Un scénario qui n’est pas encore gravé dans le marbre, mais qui pourrait bien se réaliser si la tendance ne s’inverse pas. Pour cela, un changement dans la communauté francophone elle-même s’impose. C’est l’avis de Michel Doucet, le directeur de l’Observatoire international des droits linguistiques, qui s’alarme d’un des éléments qui ressort des derniers chiffres de Statistique Canada.

«Même chez ceux qui déclarent le français comme langue maternelle, ce n’est pas toujours le français qui est la langue parlée le plus souvent à la maison.»  

«Le processus d’assimilation se poursuit malgré les efforts qui sont faits et les garanties qui sont données, constate Michel Doucet. Il faudrait mettre des ressources supplémentaires pour sensibiliser les familles et les parents à l’importance de maintenir la langue française.»

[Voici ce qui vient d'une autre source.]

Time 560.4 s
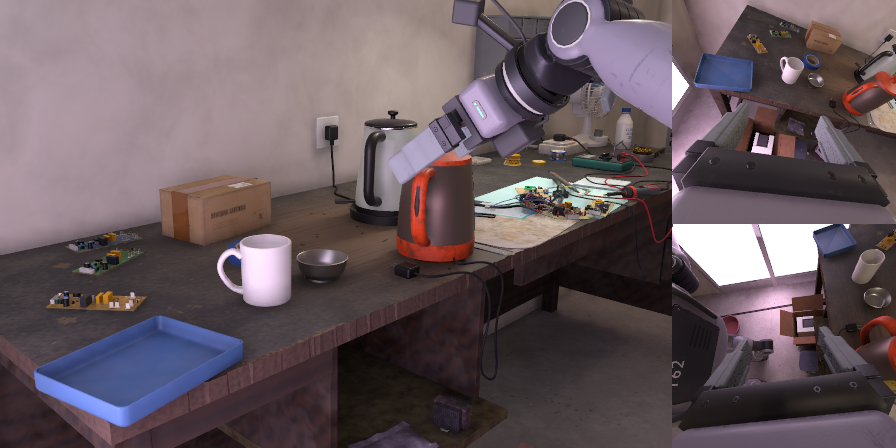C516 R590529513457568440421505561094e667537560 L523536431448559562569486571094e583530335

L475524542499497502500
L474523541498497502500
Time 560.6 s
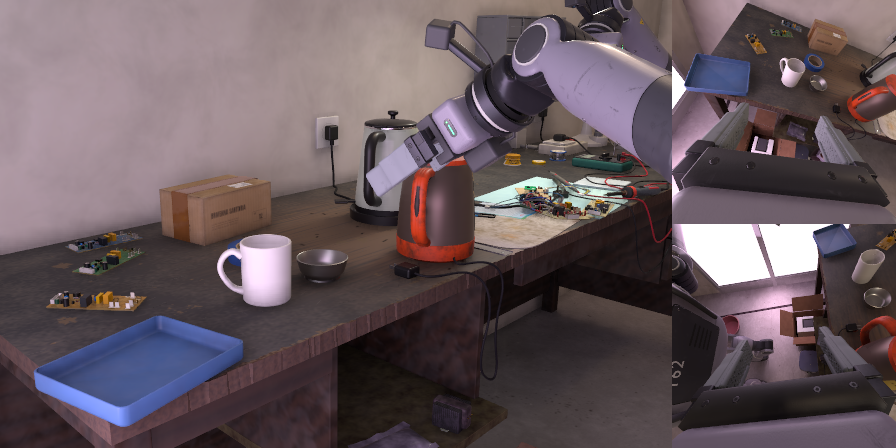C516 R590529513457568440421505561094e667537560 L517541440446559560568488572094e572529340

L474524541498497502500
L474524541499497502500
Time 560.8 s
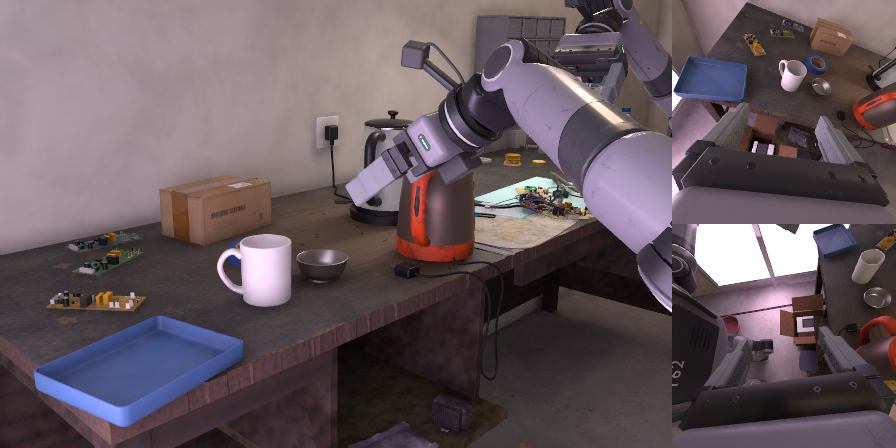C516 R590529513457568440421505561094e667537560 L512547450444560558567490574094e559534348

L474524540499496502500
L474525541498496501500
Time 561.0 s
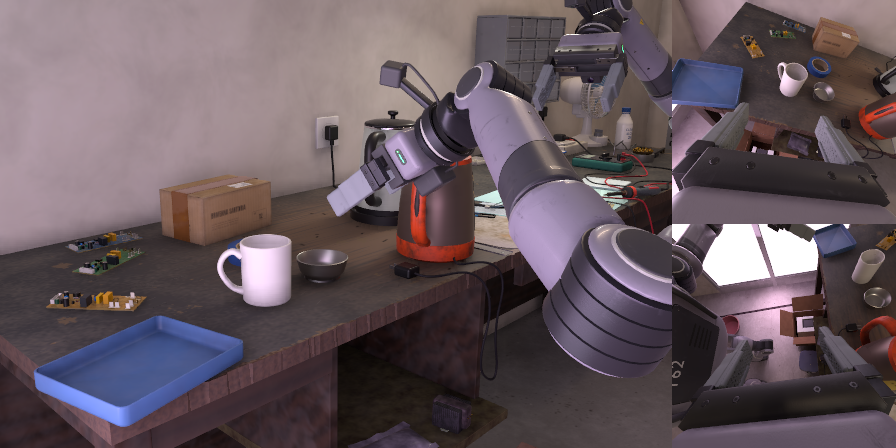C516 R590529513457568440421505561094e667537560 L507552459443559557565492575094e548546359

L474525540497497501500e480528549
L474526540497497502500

Le phénomène préoccupe également la vice-présidente de la SANB.

«Toute la communauté doit se mobiliser pour que les francophones soient plus conscients de leur identité et de l’importance de conserver leur langue et leur culture», assure Jeanne d’Arc Gaudet.

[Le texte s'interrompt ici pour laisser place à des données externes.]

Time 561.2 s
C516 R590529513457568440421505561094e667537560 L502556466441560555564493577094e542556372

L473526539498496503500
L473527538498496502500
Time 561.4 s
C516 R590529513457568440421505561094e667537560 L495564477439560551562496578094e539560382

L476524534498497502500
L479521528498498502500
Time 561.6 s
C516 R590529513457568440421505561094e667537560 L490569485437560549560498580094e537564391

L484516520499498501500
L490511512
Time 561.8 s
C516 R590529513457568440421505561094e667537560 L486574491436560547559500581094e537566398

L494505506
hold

Voici les points saillants du recensement de 2011 sur la langue de la population canadienne. Ces données ont été récoltées en 2011 et rendues publiques mercredi.

– Un cinquième de la population du Canada parlait à la maison une langue autre que le français ou l’anglais en 2011;

– Plus de 200 langues ont été déclarées au Canada en 2011;

– 58 % de la population canadienne parlaient uniquement l’anglais à la maison alors que 18,2 % parlaient seulement le français;

– L’utilisation de plusieurs langues à la maison a augmenté, passant de 9,1 % en 2006 à 11,5 % en 2011;

– Les langues parlées à la maison affichant la plus forte croissance de 2006 à 2011 étaient principalement des langues asiatiques;

– Près de 10 millions de personnes ont affirmé pouvoir soutenir une conversation en français alors qu’ils étaient 9,6 millions en 2006;

– La proportion des personnes capables de parler le français s’est légèrement repliée pour atteindre 30,1 % en 2011 par rapport à 30,7 % il y a cinq ans;

– Au sein de la population canadienne, la proportion de ceux qui ont le français comme langue maternelle est passée de 22,3 % à 22 % en 2011;

– Au Québec, ceux qui ont déclaré le français comme langue maternelle a diminué de 80,1 % à 79,7 %;

– À l’extérieur du Québec, les francophones de langue maternelle sont aussi en baisse au niveau de leur poids relatif, passant de 4,3 % à 4,2 %;

– À Montréal, 16,5 % des citoyens ont dit parler une langue immigrante le plus souvent à la maison;

– De toutes les provinces, c’est en Alberta que le taux d’accroissement de la population ayant le français comme langue maternelle ou comme langue parlée le plus souvent à la maison a été le plus important entre 2006 et 2011. Avec une hausse de 13 000 personnes, il s’agit d’une augmentation de plus de 18 % de son effectif.